It is important to obtain representative histological samples of solid biliopancreatic lesions without a clear indication for resection. The role of new needles in such task is yet to be determined.
To compare performance assessment between 20G double fine needle biopsy (FNB) and conventional 22G fine needle aspiration (FNA) needles for endoscopic ultrasound (EUS)-guided biopsy.
This prospective study examined 20 patients who underwent the random puncture of solid pancreatic lesions with both needles and the analysis of tissue samples by a single pathologist.

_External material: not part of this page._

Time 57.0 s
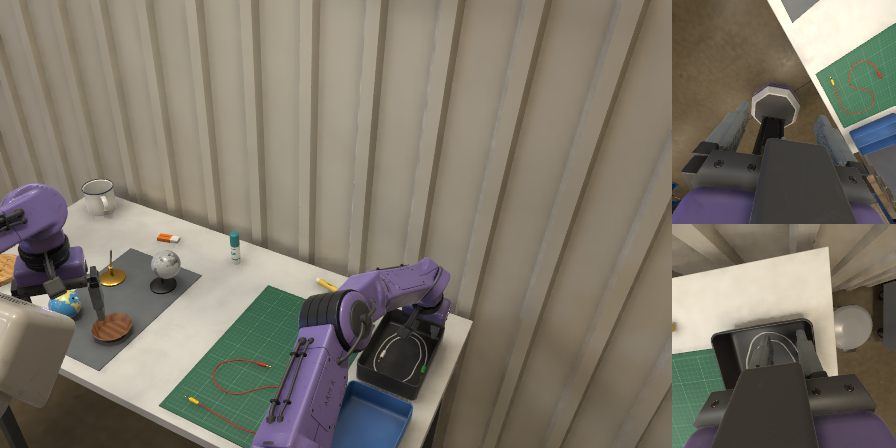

The ProCore 20G FNB needle provided more adequate tissue samples (16 vs. 9, p=0.039) with better cellularity quantitative scores (11 vs. 5, p=0.002) and larger diameter of the histological sample (1.51±1.3 mm vs. 0.94±0.55 mm, p=0.032) than the 22G needle. The technical success, puncture difficulty, and sample bleeding were similar between groups. The sensitivity, specificity, and diagnostic accuracy were 88.9%, 100%, and 90% and 77.8%, 100%, and 78.9% for the 20G and 22G needles, respectively.
The samples obtained with the ProCore 20G FNB showed better histological parameters; although there was no difference in the diagnostic performance between the two needles, these findings may improve pathologist performance.